American Pastoral tells the tale of how a senseless act of violence can ruin a family. It picks up as Nathan Zuckerman (Roth's alter-ego) is attending his 45th high school reunion and happens to have recently crossed paths with Seymour "Swede" Levov, the blond-haired Jewish high school sports god from his youth. The Swede lived a pretty charmed life and did everything right. He married Miss New Jersey. He successfully took over his father's business when he came of age and moved out to the Jersey countryside to raise his family.

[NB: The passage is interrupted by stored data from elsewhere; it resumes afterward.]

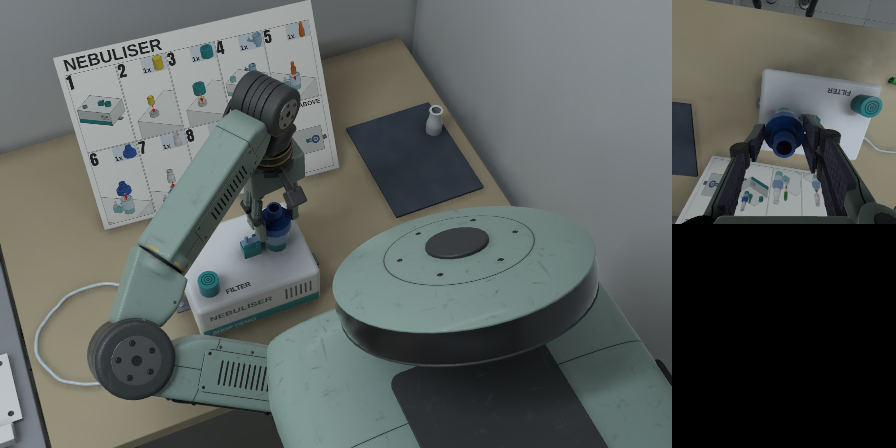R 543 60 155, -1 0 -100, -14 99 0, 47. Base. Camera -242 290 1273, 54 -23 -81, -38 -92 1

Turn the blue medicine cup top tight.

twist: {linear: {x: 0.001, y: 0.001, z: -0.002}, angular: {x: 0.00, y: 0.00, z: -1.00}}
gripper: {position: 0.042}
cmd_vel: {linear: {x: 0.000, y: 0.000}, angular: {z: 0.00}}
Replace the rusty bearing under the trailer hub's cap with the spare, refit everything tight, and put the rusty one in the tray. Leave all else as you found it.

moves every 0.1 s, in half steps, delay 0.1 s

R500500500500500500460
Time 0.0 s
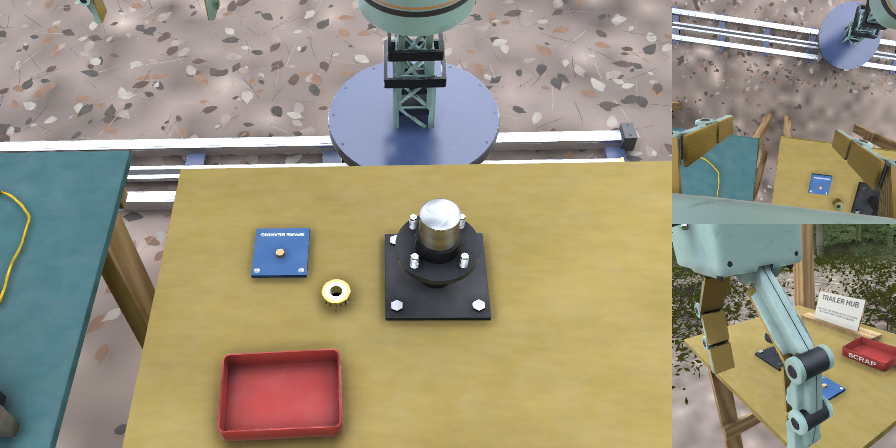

At the reunion, Nathan discovers that The Swede died shortly after the two had met and that in 1968, the Swede's daughter had set off a bomb in the idyllic small town of Old Rimrock, killing one in an attempt to bring the war home

From there on, Zuckerman explores the Swede's past in an ultimately futile search to bring reason and understanding to his daughter's act of violence, which is--in totality--senseless.

There is a love that Roth clearly has for all of his characters. An impartiality, too. His journey into the destruction of the American dream is stirring, heartbreaking, and mesmerizing. While his prose does occasionally run long, with adherence to standard sentence structure furthest from his mind both in the writing and editing phase, his thoughts never get so labyrinthine as to prohibit the reader from coming out on the other side. It certainly is not light reading, but it never gets anywhere near the laborious nature of, say, Thomas Pynchon or James Joyce.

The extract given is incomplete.